Zia’s draconian ‘Islamisation’ project and his dictatorship’s direct involvement in the US and Saudi backed anti-Soviet ‘Afghan jihad’ in Afghanistan triggered the birth of a number of radical sectarian and jihadist organisations, mostly made up of militant Deobandi, Salafi and Wahabi sections of the population.
Though such state-backed organisations were not present in colleges and universities, the more evangelical expressions of these new and more puritanical forms of Islamic fundamentalism began making their way into the privately-owned higher educational institutions that had begun to spring up in the mid-1980s.
The supposedly apolitical but puritanical Tableeghi Jamat (TJ) began gathering young adherents in the privately-owned educational institutions. Their entry was largely encouraged by these institutions’ administration.
After the tragic 9/11 episode in the United States in 2001, and the way the military dictatorship of General Pervez Musharraf decided to become an active part of the United States’ ‘War on Terror,’ a fresh wave if radicalisation swept across various sections of Pakistan.
This tendency was on display during the ‘Lawyers’ Movement’ against the Musharraf dictatorship (2006-7).
For example, though the movement was originally led by progressive lawyers and its central aim was the replacement of the Musharraf dictatorship with a democratic government, more and more right-wing elements became a part of the movement as it gained momentum.
This was also perhaps the first major political movement in Pakistan in which progressive mainstream student groups did not play a significant role, even though some minor factions of the NSF were present.
The progressive (rather non-Islamist) aspect of the movement in the context of student participation mainly came from brand new student outfits that were formed in private universities and the Punjab University (PU).

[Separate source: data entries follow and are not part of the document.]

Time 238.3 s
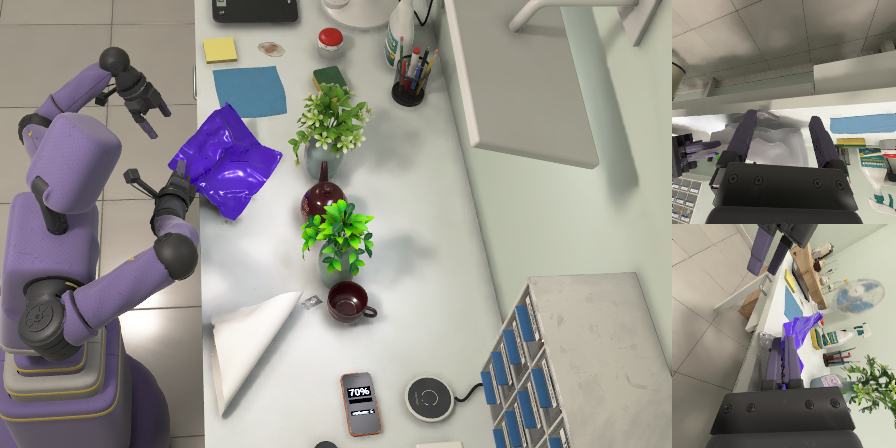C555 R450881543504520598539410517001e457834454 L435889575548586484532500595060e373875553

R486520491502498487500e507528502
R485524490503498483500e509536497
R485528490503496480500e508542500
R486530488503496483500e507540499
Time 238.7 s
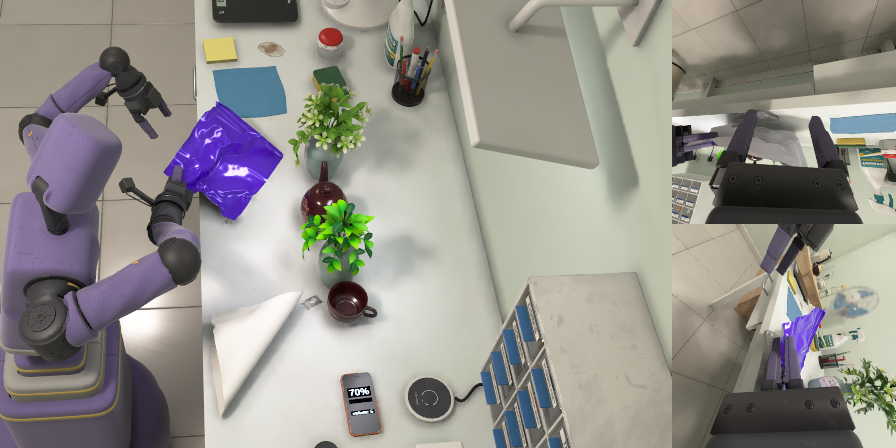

United Students Federation (USF) and University Students Federation (USF) were formed as platforms for a mixture of independent, progressive and ‘moderate Islamist’ students opposed to the Musharraf dictatorship, whereas another newly formed student organisation, the Insaf Students Federation (ISF), the student-wing of the right-wing Pakistan Tehreek-i-Insaf (PTI), played noteworthy roles in the movement.
By the time the movement had reached a peak (in late 2007), IJT and Pakistan Muslim League-N’s student-wing, MSF, also joined in. However, the most interesting thing was when IJT and later HuT turned some rallies of the movement into pro-jihad affairs, in which portraits of renegade terrorist Osama Bin Laden, were openly displayed.

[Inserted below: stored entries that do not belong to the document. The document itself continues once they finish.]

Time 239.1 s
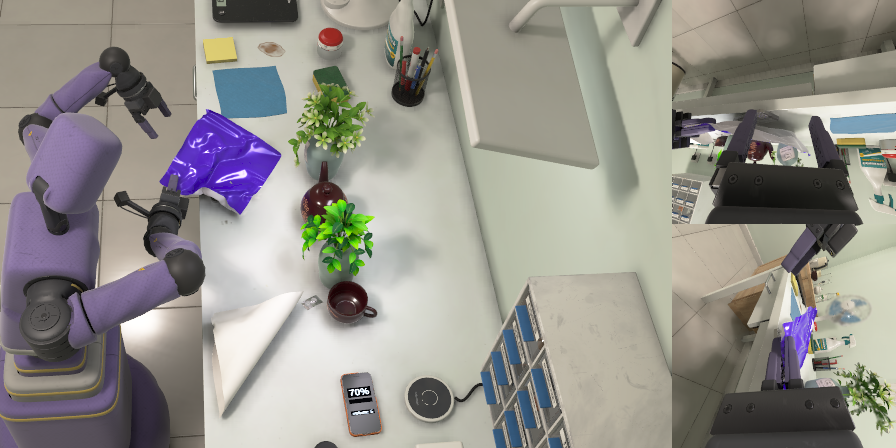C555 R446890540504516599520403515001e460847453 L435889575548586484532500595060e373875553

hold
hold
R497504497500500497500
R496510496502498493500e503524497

The fundamentalist tendency on campuses that touched a peak in the mid-2000s now seems be receding. But with the mainstream processes of student unionism still in the dock, one is not sure whether this tendency would give way to the return of mainstream democratic politics on campuses or will it only mutate into becoming something a lot more militant.
Nevertheless, with the democratic system that returned to Pakistan in 2008, the subsequent strengthening of the judiciary and the elected parliament; and also with the military-establishment and radical Islamist groups now coming under greater scrutiny may as well mean that the fundamentalist aspects of student politics in Pakistan may now evolve into becoming something a lot more temperate.
However, there is also the view that the hold on campuses and influence of old fundamentalist outfits may be loosening. Unchecked HuT activities on various private educational institutions have added a radical and reactionary tendency to new urban youth groups, especially in many sections of ISF.
Bibliography: Nasr, Vali Reza: The Vanguard of Islamic Revolution (I B. Tauris, 1994); Haqqani, Husain: Pakistan: Between Mosque & Military (Carnegie Endowment, 2005); Malik, Anas: Political Survival in Pakistan-Beyond Ideology (Taylor & Francis, 2010); Nelson, MJ: Religion, Politics & the Modern University in Pakistan & Bangladesh (National Bureau of Asian Research, 2009).